Packers RB Aaron Jones Drops Powerful Response to Racial Tensions in New Players' Tribune Article

Green Bay Packers star running back Aaron Jones
Green Bay Packers star running back Aaron Jones / Sean M. Haffey/Getty Images

Green Bay Packers running back Aaron Jones reminisced this week about conversations he had with his father about how he would have to "work just a little bit harder, and be just a little bit nicer, to be treated like a human being." As unbelievable as it is that African-American men in the new millennium still have to have these conversations, it is an ever-present reality that Black America has to deal with.

And Jones has finally had enough of it.

Jones penned a column in "The Players' Tribune" in which he dreams of a country in which he doesn't need to harbor the same fears his father had for him and his brother.
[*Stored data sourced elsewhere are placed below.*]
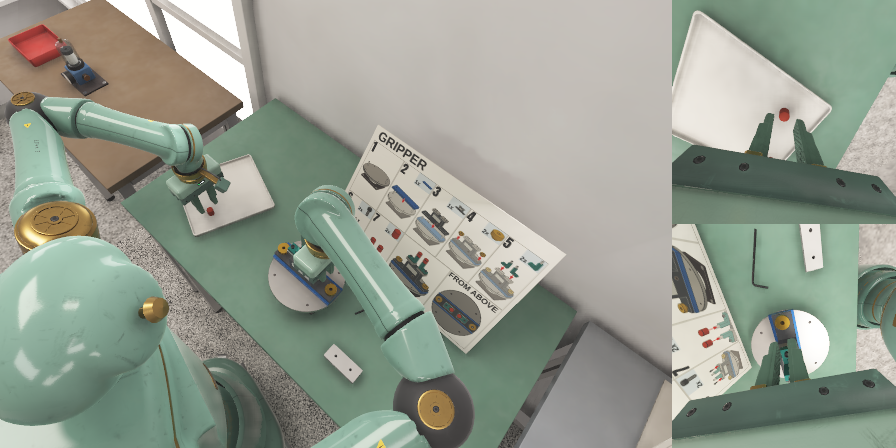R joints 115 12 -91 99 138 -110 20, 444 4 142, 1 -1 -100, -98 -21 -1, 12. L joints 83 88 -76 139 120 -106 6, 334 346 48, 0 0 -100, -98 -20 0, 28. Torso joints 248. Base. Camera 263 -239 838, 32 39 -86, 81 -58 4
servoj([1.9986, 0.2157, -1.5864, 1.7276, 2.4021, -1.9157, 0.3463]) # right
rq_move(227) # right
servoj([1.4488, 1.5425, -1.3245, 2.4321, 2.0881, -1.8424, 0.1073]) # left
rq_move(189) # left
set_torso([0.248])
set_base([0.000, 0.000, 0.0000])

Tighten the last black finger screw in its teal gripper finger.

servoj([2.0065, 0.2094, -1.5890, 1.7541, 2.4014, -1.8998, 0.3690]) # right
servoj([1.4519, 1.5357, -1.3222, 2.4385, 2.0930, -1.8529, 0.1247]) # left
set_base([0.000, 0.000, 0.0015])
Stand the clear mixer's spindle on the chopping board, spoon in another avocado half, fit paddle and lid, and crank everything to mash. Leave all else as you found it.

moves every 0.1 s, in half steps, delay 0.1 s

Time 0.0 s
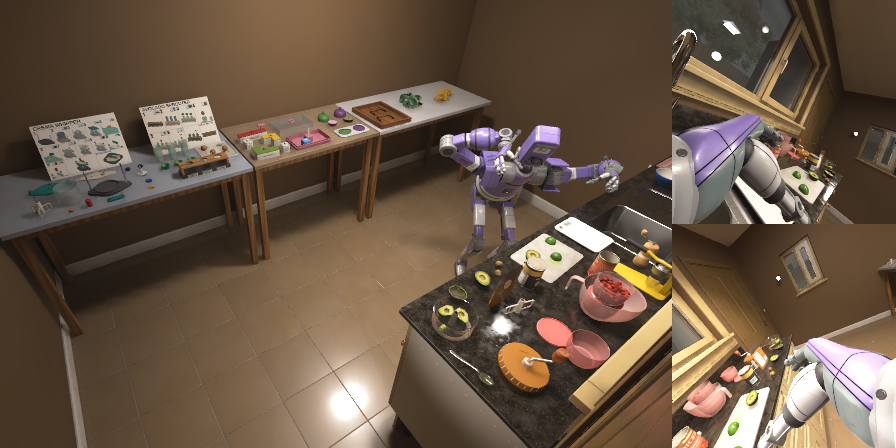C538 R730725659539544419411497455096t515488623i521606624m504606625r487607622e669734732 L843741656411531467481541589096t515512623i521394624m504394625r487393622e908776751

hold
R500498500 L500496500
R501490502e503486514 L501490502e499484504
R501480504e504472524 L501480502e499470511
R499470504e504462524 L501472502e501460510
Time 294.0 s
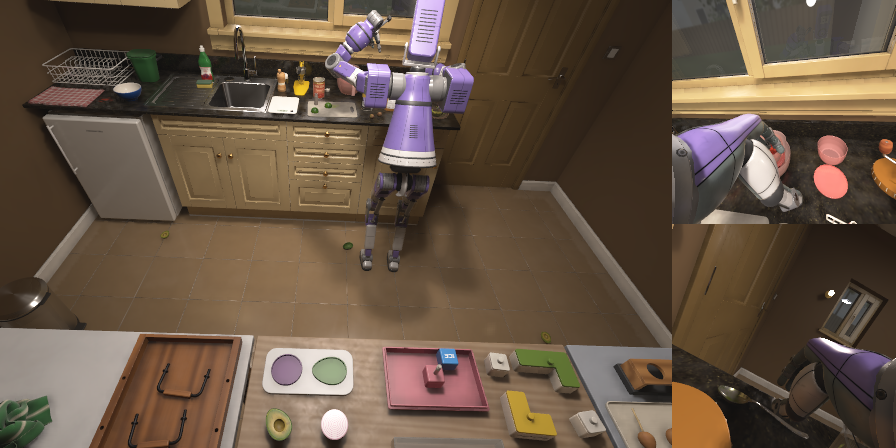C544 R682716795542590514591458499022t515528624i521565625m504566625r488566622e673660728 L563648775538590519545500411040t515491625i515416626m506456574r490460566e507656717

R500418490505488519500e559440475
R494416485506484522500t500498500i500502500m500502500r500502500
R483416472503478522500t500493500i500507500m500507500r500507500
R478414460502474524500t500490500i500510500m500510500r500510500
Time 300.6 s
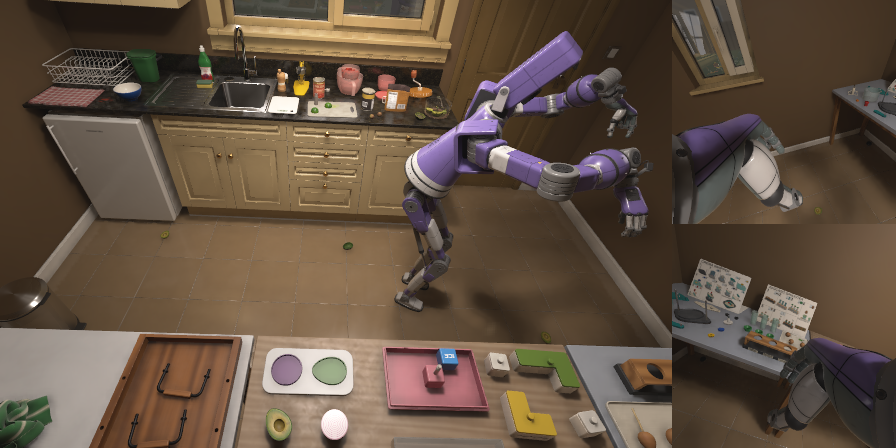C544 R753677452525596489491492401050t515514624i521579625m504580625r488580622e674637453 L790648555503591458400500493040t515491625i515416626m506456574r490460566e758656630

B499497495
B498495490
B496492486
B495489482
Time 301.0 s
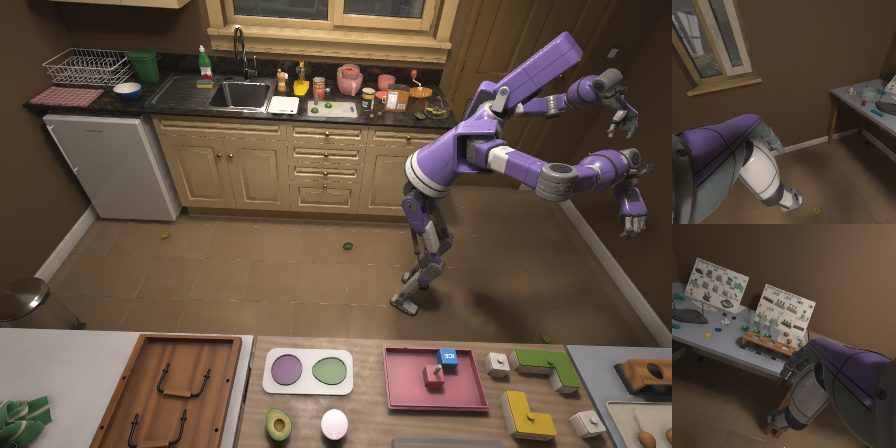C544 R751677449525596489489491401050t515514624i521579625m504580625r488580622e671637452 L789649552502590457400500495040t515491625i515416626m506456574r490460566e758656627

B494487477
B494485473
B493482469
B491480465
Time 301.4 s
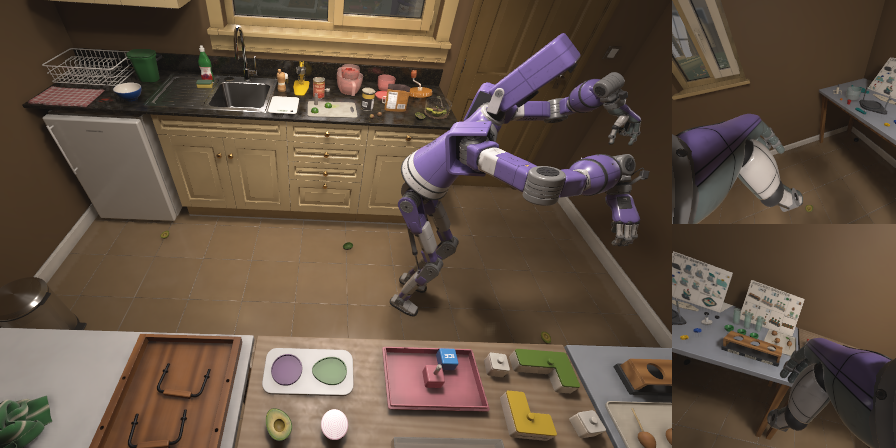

Jones, who totaled 1,558 yards from scrimmage and an NFL-best 19 touchdowns last season, hopes that the killing of George Floyd and the recent wave of protests across the country can gradually begin to chip away at the concepts of racism and bigotry in this country.

Jones' fears are shared by many other prominent athletes, and he is not alone in hoping that these protests cause substantial change down the road rather than just a few minor things here and there to placate the aggrieved parties in the short-term.
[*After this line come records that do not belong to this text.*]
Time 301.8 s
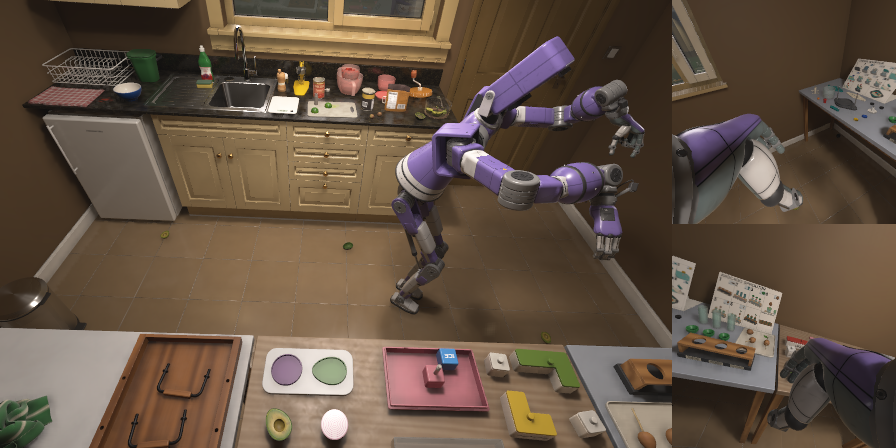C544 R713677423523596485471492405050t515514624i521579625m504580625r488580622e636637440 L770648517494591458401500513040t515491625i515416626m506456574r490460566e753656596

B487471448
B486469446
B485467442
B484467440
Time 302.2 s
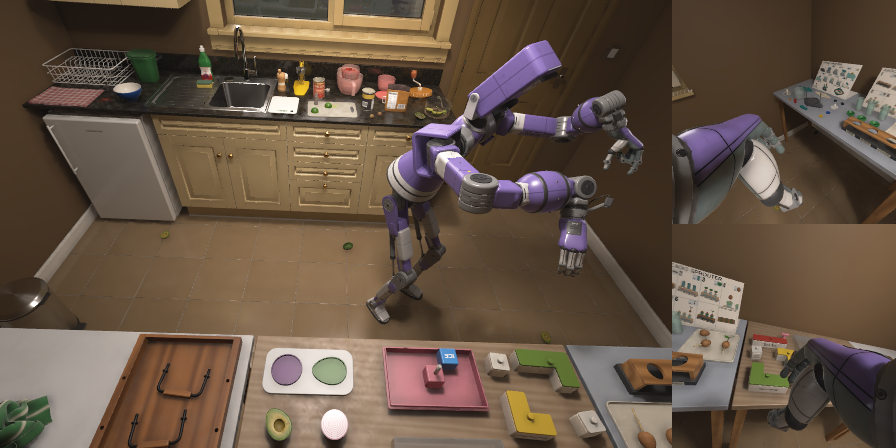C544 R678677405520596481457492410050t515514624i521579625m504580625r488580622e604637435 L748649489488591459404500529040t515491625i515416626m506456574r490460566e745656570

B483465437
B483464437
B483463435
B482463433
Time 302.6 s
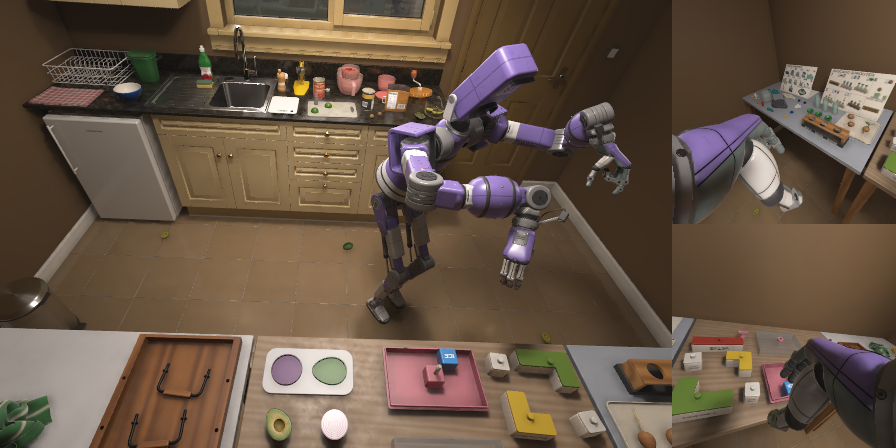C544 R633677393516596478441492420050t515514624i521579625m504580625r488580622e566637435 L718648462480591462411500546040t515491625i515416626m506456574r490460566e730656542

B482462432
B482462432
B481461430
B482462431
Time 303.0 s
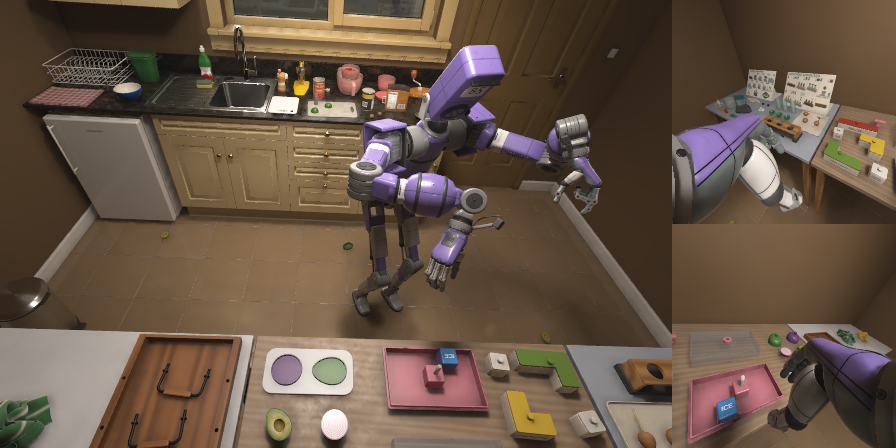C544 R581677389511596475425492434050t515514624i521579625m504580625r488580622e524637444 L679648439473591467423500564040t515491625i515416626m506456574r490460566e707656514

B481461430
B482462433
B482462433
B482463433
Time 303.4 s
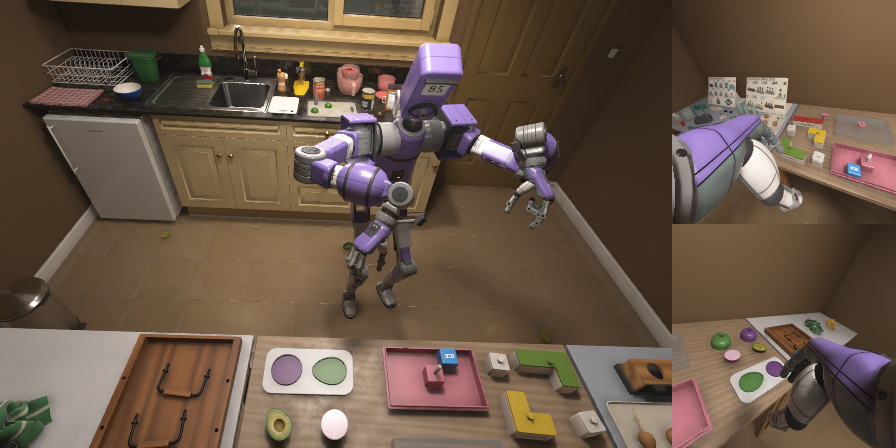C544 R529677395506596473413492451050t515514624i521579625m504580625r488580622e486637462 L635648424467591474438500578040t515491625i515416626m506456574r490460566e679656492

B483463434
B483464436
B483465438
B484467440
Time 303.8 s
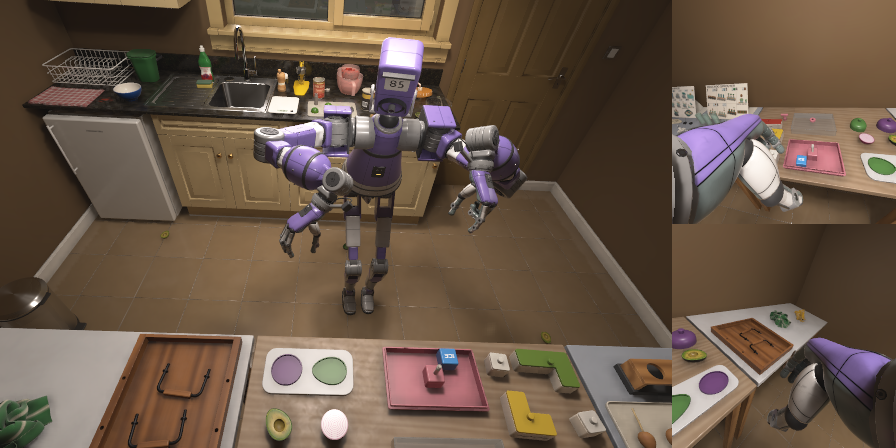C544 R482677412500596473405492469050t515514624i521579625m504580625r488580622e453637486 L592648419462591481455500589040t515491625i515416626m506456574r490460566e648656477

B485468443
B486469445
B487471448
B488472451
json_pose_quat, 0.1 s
Jones laments the fact that as an African-American man, he and his family had to have conversations about how to behave that white families simply are not forced to. Given the recent wave of societal reforms on both larger and smaller scales across the country in the name of racial equality and justice, Jones' vision of an America in which he does not have to have these same talks with his children is at least a little closer to being realized.